We did not see the same hitting of the brick wall from 2008 to 2012 as was witnessed between 1929 and 1933 because this time around we had safety nets already in place that did not exist after the stock market crash of ’29. The Social Security Act was enacted on August 14, 1935; FDIC insurance on bank deposits was created under the Banking Act of 1933; it was not until August 1937 that 48 states, Alaska, Hawaii, and the District of Columbia had enacted their own unemployment insurance laws, according to the U.S. Department of Labor.

But safety nets come at a steep price. The U.S. debt now stands at over $17 trillion and the Fed’s balance sheet has risen to over $4 trillion as a result of its bond-buying program that has pumped more than $1.02 trillion of artificial stimulus into the economy over the past year – money that now seems to have ended up artificially inflating stock and bond markets in emerging markets rather than creating U.S. jobs and a sound path toward U.S. economic stability.

Other real time economic warnings abound. According to data compiled by Bloomberg, the Personal Consumption Expenditures Price Index, minus food and energy costs, “rose 1.2 percent in 2013, matching 2009 as the smallest gain since 1955. Of 27 categories of goods and services in the gauge, 18 showed smaller price increases over the past two years.”

Last October, the U.S. Department of Education reported an all time high in the number of homeless students attending public schools – a figure of 1,168,354, which is acknowledged to underestimate the problem. That statistic is not compatible with an economy that has “picked up strength” as Yellen told Congress this week. It is compatible with more troubling news out of the region where Congress holds court. According to the Washington Post this month, the number of homeless families in Washington, D.C. is on pace to double this year.

A weakening economy is also compatible with news coming out of the farm belt where corn and soybean prices are slumping along with farm land prices.

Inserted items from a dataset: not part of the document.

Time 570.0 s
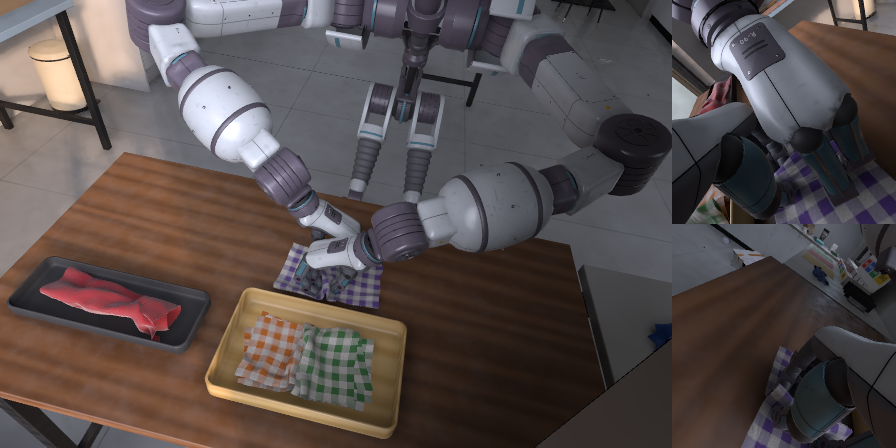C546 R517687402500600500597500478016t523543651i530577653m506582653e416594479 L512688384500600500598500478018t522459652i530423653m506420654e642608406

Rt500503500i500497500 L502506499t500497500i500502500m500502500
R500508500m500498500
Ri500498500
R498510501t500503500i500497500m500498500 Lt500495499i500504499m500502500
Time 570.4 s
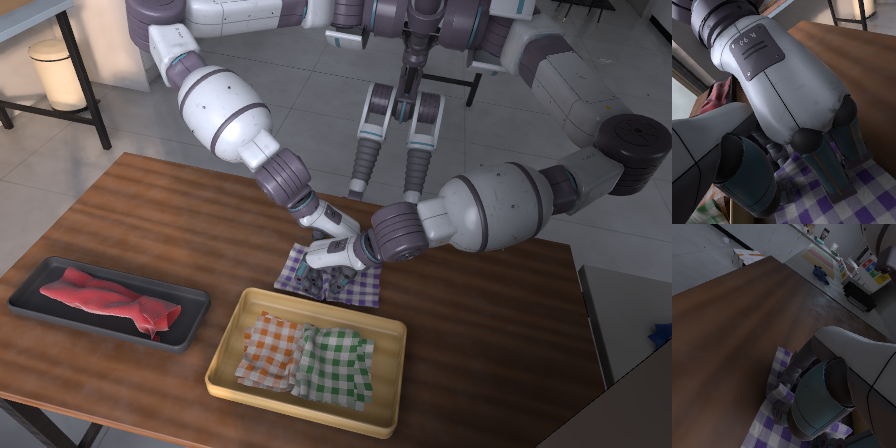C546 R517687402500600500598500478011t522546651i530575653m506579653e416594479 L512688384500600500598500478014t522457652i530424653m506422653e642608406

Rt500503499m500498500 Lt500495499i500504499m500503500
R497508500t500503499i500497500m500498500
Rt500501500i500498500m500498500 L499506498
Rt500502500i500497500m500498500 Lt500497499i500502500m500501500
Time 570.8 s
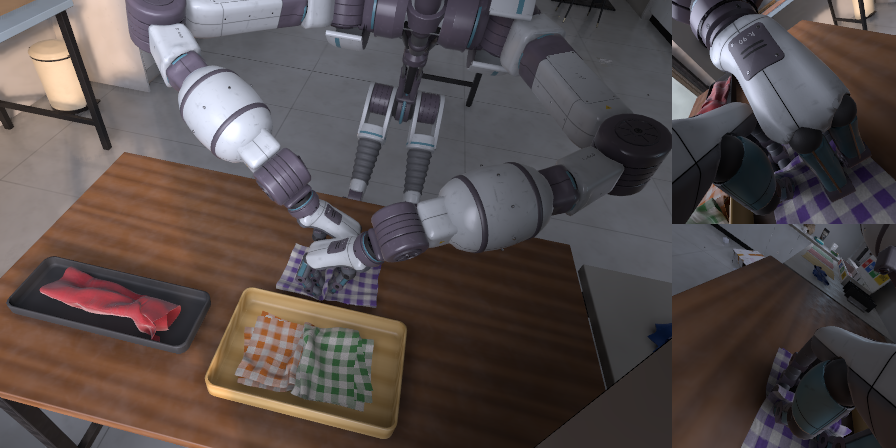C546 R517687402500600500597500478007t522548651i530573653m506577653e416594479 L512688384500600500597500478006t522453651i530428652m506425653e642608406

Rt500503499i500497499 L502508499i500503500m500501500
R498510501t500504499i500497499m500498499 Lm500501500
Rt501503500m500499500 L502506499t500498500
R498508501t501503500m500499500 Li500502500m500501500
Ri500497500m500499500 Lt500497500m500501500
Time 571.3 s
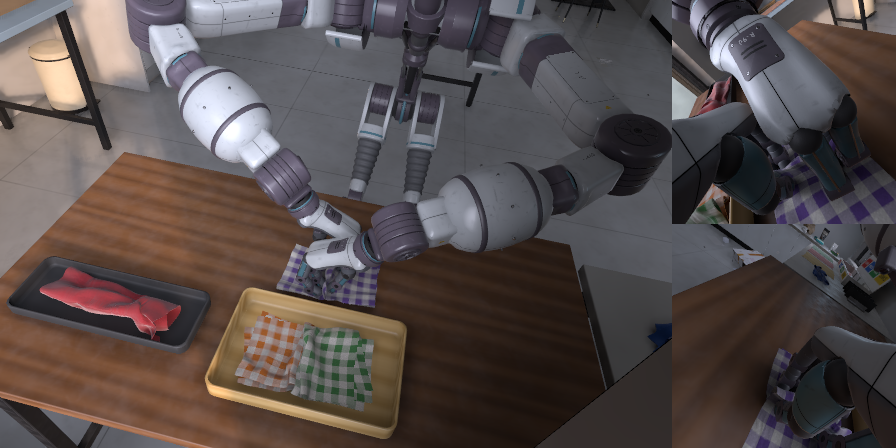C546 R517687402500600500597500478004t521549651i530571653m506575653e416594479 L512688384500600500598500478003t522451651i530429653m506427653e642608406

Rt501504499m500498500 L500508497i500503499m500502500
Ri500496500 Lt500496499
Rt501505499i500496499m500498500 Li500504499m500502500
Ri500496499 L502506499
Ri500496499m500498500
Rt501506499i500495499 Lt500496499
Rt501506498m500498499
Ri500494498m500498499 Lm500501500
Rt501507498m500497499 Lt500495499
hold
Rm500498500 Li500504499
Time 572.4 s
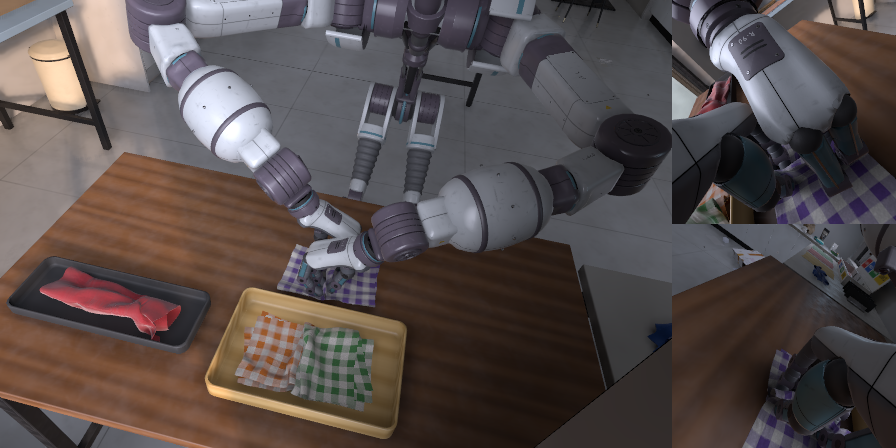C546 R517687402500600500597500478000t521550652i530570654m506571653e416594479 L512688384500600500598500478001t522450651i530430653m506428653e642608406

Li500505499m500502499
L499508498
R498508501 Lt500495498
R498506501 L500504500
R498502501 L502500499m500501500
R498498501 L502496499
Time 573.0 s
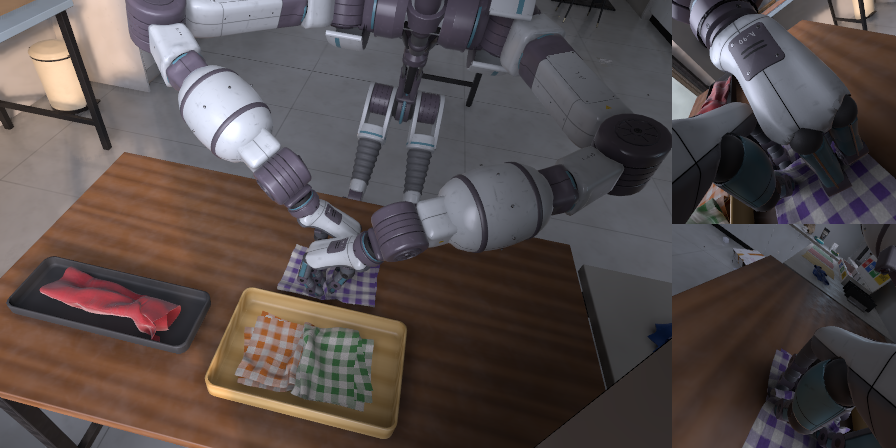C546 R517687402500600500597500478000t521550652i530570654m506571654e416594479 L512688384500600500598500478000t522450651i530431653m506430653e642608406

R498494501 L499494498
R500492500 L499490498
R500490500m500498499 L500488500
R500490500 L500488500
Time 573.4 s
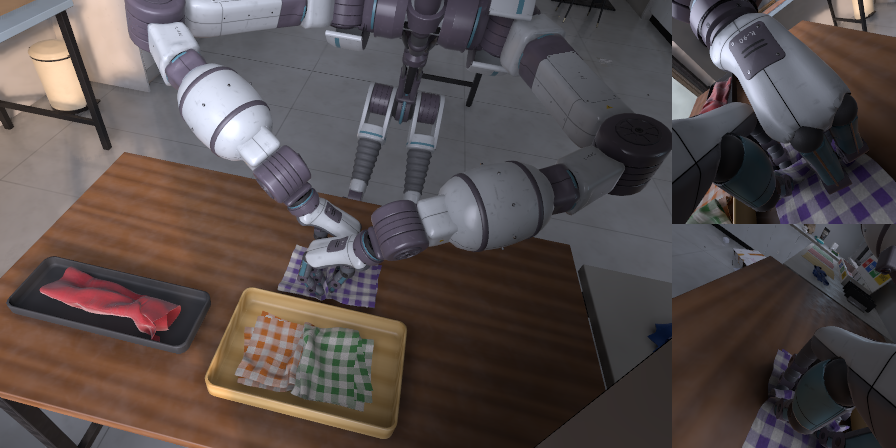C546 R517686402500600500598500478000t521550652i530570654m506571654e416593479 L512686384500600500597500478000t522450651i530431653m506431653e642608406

According to this morning’s Wall Street Journal, “a monthly survey of Midwestern lenders by Omaha-based Creighton University in January found the outlook for farmland and ranchland prices was the weakest in more than four years.”

The old adage on Wall Street that in times of economic distress people turn to comfort foods is not holding up this time around either. Nestle has just reported the smallest annual sales growth in four years.

As we reported in December, the Federal Reserve Board of Governors gets a great amount of its intelligence from the New York Fed. That is certain to be clouded with the trading positions and agenda of the Wall Street firms that constitute a large part of the input in the intelligence gathering operation. Going forward, Yellen would be well advised to monitor real time data coming directly from the mouths of business people with a front row seat to real time changes in economic conditions.